Systematic review of validation of supervised machine learning models in accelerometer-based animal behaviour classification literature
Data files
Jun 24, 2025 version files 46.22 KB
-
README.md
2.53 KB
-
Systematic_Review_Supplementary.xlsx
43.69 KB
Abstract
Supervised machine learning has been used to detect fine-scale animal behaviour from accelerometer data, but a standardised protocol for implementing this workflow is currently lacking. As the application of machine learning to ecological problems expands, it is essential to establish technical protocols and validation standards that align with those in other "big data" fields. Overfitting is a prevalent and often misunderstood challenge in machine learning. Overfit models overly adapt to the training data to memorise specific instances rather than to discern the underlying signal. Associated results can indicate high performance on the training set, yet these models are unlikely to generalise to new data. Overfitting can be detected through rigorous validation using independent test sets. Our systematic review of 119 studies using accelerometer-based supervised machine learning to classify animal behaviour reveals that 79% (94 papers) did not validate their models sufficiently well to robustly identify potential overfitting. Although this does not inherently imply that these models are overfit, the absence of independent test sets limits the interpretability of their results. To address these challenges, we provide a theoretical overview of overfitting in the context of animal accelerometry and propose guidelines for optimal validation techniques. We aim to equip ecologists with the tools necessary to adapt general machine learning validation theory to the specific requirements of biologging, facilitating reliable overfitting detection and advancing the field.
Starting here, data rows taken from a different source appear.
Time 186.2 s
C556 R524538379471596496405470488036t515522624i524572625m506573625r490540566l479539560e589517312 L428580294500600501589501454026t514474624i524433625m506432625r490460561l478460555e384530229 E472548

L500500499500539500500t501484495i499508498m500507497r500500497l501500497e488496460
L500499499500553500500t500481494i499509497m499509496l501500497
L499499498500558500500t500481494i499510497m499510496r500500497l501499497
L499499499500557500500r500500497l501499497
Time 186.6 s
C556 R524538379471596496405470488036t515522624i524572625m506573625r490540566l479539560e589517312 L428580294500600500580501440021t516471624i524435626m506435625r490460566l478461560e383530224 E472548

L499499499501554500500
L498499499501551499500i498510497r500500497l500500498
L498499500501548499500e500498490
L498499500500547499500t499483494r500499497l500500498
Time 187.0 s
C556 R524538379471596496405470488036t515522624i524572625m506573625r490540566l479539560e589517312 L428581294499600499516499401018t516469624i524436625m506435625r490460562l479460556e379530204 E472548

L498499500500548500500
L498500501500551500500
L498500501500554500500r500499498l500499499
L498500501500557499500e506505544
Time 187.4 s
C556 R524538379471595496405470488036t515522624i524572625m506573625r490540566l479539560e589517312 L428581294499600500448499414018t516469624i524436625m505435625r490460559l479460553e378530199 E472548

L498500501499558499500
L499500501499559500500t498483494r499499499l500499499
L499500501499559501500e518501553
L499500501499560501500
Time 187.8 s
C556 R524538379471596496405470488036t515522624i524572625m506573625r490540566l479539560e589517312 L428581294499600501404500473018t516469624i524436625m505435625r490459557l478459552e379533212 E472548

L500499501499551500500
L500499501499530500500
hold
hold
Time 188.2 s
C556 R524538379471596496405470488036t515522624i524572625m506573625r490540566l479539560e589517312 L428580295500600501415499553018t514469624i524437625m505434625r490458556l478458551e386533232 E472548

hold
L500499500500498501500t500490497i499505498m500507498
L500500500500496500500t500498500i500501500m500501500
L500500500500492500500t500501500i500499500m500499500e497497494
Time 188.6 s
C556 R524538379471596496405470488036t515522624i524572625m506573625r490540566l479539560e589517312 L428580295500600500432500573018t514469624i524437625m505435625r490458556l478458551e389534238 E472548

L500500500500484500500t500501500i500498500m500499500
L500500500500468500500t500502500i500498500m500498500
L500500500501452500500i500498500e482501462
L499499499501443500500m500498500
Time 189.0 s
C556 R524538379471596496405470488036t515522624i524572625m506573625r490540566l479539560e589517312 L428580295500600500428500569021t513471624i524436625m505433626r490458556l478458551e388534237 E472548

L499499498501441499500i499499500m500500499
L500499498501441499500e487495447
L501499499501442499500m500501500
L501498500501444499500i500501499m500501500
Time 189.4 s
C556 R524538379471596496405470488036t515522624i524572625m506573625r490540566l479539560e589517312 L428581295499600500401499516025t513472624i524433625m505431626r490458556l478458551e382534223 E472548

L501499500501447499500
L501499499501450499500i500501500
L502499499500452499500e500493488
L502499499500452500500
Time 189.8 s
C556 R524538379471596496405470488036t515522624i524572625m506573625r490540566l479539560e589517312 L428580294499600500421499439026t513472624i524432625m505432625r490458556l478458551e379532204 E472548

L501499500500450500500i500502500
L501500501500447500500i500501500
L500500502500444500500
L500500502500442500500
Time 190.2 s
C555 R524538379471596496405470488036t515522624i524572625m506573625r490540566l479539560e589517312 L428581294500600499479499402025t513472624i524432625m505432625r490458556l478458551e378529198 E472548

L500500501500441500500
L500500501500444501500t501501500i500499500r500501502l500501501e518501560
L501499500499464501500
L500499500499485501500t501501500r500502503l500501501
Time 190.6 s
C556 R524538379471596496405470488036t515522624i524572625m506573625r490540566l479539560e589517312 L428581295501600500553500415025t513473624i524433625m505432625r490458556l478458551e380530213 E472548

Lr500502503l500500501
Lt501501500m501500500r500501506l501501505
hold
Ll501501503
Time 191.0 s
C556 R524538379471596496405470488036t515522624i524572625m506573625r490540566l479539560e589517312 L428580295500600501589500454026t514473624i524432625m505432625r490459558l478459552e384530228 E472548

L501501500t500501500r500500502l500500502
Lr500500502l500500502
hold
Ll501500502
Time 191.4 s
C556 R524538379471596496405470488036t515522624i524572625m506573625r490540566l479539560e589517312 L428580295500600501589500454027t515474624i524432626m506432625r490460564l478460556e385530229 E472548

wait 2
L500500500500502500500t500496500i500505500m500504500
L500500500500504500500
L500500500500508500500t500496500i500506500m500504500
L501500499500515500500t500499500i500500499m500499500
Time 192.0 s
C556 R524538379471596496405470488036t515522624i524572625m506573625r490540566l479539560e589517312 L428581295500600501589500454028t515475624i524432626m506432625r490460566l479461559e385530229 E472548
https://doi.org/10.5061/dryad.fxpnvx14d
Description of the data and file structure
Files and variables
File: Systematic_Review_Supplementary.xlsx
Description: Methods information from animal accelerometer-based behaviour classification literature utilising supervised machine learning techniques.
Variables
- Citation: Citation information for paper
- Title: Extracted title from citation information
- Year: Year of publication
- ModelCategory: General category of the supervised machine learning model used (e.g., all Support Vector Machines are listed as SVM)
- DT — Decision Tree
- EM — Expectation Maximisation
- Ensemble — Ensemble methods (e.g., boosting, bagging)
- HMM — Hidden Markov Model
- Isolation Forest — Anomaly detection using Isolation Forest
- kNN — k-Nearest Neighbours
- Multiple — Multiple models trialled and compared
- NB — Naive Bayes
- NN — Neural Network (any architecture)
- QDA — Quadratic Discriminant Analysis
- RF — Random Forest
- SVM — Support Vector Machine
- Tree — Other tree-based models (e.g., CART)
- Species: Main research species (common name)
- Free/Captive: Whether the species was free-roaming or captive for the duration of the study. (free-roaming/captive/split designation)
- SampleSize: Number of individuals' data included in the study (numeric)
- Overlap: % overlap between windows during feature generation (numeric, 'vague' if unclear from publication, or publication descriptor, e.g., "rolling")
- FeatureSelection: Whether feature selection was performed prior to model construction (yes/no/blank for not reported)
- HyperparameterTuning: Whether model hyperparameters were tuned prior to the selection of the final model (yes/no/blank for not reported)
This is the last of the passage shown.